My family and I live in the old McLean family ranch house in Black Pines, built in 1892 by my great-grandparents Alexander and Margaret McLean. They had a large family of seven sons and four daughters.

One of the sons was my mother Nora’s father, Duncan. One of the daughters was named Matilda, known as Tillie. All of them lived on the Black Pines farm for at least part of their lives.

In 1905, Tillie married a man named George Mill Brown, another local rancher, and they continued to live and work in the area. From here, I’ll pick up the entry in The Kamloops McLeans, a family genealogy I wrote in 1993:

“In 1920 he (George Mill Brown) lost a hand while working with a hay press with Art Connine at the Connine Ranch in McLure. After that he worked as the postmaster and ferryman at McLure.

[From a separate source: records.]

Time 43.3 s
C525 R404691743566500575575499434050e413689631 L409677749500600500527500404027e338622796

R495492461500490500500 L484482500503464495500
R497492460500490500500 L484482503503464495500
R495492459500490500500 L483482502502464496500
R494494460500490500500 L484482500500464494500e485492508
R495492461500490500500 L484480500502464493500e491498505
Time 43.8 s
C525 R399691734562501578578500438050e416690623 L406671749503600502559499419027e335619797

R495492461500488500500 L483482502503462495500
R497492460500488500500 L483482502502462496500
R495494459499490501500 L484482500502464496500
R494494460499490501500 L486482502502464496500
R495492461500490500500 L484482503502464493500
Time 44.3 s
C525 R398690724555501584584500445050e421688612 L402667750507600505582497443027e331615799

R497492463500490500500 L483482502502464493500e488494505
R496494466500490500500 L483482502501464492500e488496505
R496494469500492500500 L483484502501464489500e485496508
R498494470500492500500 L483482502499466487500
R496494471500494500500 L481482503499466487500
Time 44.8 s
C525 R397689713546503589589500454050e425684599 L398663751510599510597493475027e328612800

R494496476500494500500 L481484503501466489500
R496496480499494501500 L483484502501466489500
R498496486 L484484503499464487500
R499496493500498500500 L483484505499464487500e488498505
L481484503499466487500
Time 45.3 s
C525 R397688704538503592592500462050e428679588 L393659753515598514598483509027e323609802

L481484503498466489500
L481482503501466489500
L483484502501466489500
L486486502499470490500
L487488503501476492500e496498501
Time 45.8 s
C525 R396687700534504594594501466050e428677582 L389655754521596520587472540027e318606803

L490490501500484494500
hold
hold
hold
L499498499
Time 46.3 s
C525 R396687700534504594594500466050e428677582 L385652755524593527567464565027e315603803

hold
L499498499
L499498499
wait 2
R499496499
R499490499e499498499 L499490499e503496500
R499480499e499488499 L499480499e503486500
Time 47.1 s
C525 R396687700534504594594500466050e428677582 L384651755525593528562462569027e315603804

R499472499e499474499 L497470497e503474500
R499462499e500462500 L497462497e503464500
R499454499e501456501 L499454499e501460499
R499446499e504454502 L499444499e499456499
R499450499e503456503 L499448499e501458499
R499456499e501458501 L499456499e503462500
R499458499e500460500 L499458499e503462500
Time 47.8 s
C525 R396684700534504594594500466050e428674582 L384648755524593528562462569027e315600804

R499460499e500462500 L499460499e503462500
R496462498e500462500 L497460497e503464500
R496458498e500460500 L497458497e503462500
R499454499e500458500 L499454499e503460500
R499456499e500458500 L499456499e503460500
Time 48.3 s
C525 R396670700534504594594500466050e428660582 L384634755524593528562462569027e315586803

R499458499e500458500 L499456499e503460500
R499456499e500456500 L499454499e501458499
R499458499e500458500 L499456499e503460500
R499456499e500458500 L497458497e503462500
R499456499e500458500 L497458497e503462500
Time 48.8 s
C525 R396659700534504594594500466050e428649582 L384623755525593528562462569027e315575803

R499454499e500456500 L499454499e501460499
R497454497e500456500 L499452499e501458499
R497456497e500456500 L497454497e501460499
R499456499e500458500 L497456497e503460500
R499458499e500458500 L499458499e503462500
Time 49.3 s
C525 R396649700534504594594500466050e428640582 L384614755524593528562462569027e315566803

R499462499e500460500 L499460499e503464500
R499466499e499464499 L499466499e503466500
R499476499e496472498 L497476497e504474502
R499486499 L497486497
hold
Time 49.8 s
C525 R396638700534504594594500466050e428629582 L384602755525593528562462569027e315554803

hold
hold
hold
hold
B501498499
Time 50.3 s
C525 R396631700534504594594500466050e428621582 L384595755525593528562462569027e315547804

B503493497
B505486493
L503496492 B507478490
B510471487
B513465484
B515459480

“On Saturday, 16 June 1928, he met the Canadian National Railway train to get the mail, which he sorted at the post office. He then boarded his ferry to cross to the west side of the North Thompson River. With him was Edward Williams of the W&W Ranch.

“Part way across, the cable fouled, causing the ferry to swamp. Williams managed to hang on to the ferry and make it to shore, but Brown was thrown into the water. He swam a short distance and suddenly sank. It was felt the combination of his injuries, and having only one hand, made it impossible for him to fight the current.

“Police failed to recover his body, but his family continued searching. Several weeks later his mother, brother Bill Gordon and a sister found his decomposed body a mile and a half below the ferry.

“He was described as ‘well-known in this country, being born and raised here. He had no superior as a woodsman and knew the country around here as few others do…To know Mr. Brown was to know a real man. He was a loving husband and father, and first-class citizen.’ His funeral was called ‘one of the largest in a long time.’”

Tillie McLean Brown later remarried, but the death of George Mill Brown remains a sad chapter in both the McLean and Brown families’ histories, told and retold as the generations have passed.

To my knowledge, it’s the only fatality connected with the operation of the McLure Ferry.